Para este cuadro que pongo de ejemplo me mandó este texto:
CUADRO 13 (Gigante): Los 5 locos están dibujando, utilizando a las “Minas” como pinceles, mojando las plumas de vedette de la cabeza en grandes tinteros y pintando en enormes hojas. En primer plano está “Willy”, que con la mina dibuja una “Chica de Divito”. Tras él, Pratt dibuja un Corto Maltés con cuerpo de mina en pelotas. A su lado, Oesterheld le comenta algo. García Ferré está mojando su mina en un tintero, mientras dibuja a la “Vecinita de enfrente” con grandes tetas. El pibe doble P dibuja un garabato todo mal hecho. Las “minas” todas sonríen, contentísimas.
Al fondo del cuadro, el Laucha, al frente del Comando Maitena se desmaya con un “Plop!, mientras las chicas, al ver la escena, se ríen y festejan. Una de ellas (puede ser Lunik) sale del grupo y se pone un tocado con plumas, mientras Breccia la recibe con los brazos abiertos.
En primerísimo plano, Boludancio guiña el ojo a cámara.
“WILLY”: ¡Ja, ja, ja! ¿Qué tal, “Dire”? ¡Le dije que sólo podíamos dibujar con estas minas! ¡Ja, ja, ja!
CAROCHINASKY: ¡Ja, ja, ja! ¡Genio y figura!
CLARA LAGOS! ¡Ah, eran para eso, ja, ja, ja! ¡Pensábamos que se las iban a garchar, ja, ja, ja!
MAITENA: ¡Ja, ja, ja! ¡Y nosotras creyendo que estaban objetificando a la mujer!
LUNIK: ¡Ay, ay, yo quiero, yo también quiero! ¡Ay!
BRECCIA: ¡Venga con el abuelo, ja, ja, ja!
OESTERHELD: ¡Ja, ja, ja! ¡Cómo me gustaría aprender a dibujar!
PIBE DOBLE P: ¡Ja, ja, a mí también!
Lo primero que hice fué ubicar los globitos en el orden de lectura que necesito.
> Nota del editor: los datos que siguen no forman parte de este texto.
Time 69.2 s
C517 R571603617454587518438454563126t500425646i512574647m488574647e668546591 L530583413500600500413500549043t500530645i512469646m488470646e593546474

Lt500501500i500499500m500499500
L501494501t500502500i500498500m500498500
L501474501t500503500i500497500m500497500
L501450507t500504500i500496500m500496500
Lo demás tiene que subordinarse a ese orden. Luego, cómo las acciones son muchas, armé un esqueleto de composición, que intenté que sea lo mas simple posible: un arco con lineas de dirección hacia el centro de la imagen, utilizando de excusa las enormes hojas de papel que Esteban me pedía en el guión. Y sobre eso fuí dibujando o demás.
Así quedó en blanco y negro.
Y así en color.
Y listo. Todo sea por la sonrisa de un niño.